The teacher set the challenge: fifty-meter races, points on the line, punishment for the weak. The sound of groans mixed with cheers, already dividing them into predators and prey.

The girls went first.

"Kushida-chan, Kushida-chan, Kushida-chan, Kushida-chan, Kushida-chan!" Ike's voice cracked with desperation, chanting her name like prayer.

I almost laughed. So utterly consumed, so pathetically transparent.

But my eyes weren't on Kushida. They were on Horikita.

She stood at the starting line, poised, controlled, her movements stripped of hesitation. And when the whistle blew, she sliced into the water with precision, her strokes measured, economical. She didn't thrash or fight against it; she commanded it, her body cutting clean paths where others floundered.

Twenty-eight seconds.
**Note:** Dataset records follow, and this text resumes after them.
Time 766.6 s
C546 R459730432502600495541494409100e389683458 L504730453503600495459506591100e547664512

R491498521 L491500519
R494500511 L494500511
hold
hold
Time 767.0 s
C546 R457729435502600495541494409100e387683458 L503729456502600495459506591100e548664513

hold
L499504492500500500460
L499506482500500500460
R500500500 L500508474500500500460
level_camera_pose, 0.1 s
Efficient. Controlled. She climbed out without a hint of strain, refusing to acknowledge the cheers tossed her way. The boys' eyes weren't on her form, not really—they were glued to the curve of her hips, the shape of her chest, the droplets on her skin. They reduced her to flesh.

But she was more than flesh. She was steel disguised as porcelain.

Still… even steel bends.

"Wow! Awesome, Horikita!" someone shouted.
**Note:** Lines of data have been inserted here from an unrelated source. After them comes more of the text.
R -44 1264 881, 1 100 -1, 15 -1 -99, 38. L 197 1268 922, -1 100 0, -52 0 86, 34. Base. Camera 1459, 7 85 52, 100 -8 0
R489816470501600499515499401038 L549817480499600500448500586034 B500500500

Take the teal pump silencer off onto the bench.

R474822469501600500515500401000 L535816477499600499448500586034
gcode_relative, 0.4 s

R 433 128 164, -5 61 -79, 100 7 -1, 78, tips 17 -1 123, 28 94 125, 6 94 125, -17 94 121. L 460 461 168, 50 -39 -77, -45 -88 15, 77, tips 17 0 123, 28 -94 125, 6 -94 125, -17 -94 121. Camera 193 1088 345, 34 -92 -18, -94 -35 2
She ignored it, as expected.

And then Kushida. Her entrance was met with roaring approval, her smile pulling them in like a siren's call. Not the fastest swimmer—thirty-one seconds—but speed was irrelevant. She won without winning, owned the crowd without effort.

I let my eyes slide back to Horikita.

Second place. But in her world, it may as well have been last. To stand just short of victory—just short of what her brother might expect—was its own punishment.

I stepped back, silent, letting the boys holler and the girls scowl at the attention.

Ayanokōji drifted toward her, attempting conversation in his quiet, awkward way. She tolerated him. Barely. He pretended to care about her placement. She pretended to dismiss it. A fragile truce, a balancing act neither wanted to name.

Sudou boasted beside them, his body screaming dominance, his ego inflated by muscle. He would win, of course. And everyone else would fall into place, ranked, measured, exposed.

This school was stripping them already—skin, pride, weakness, all laid bare in chlorine and sunlight.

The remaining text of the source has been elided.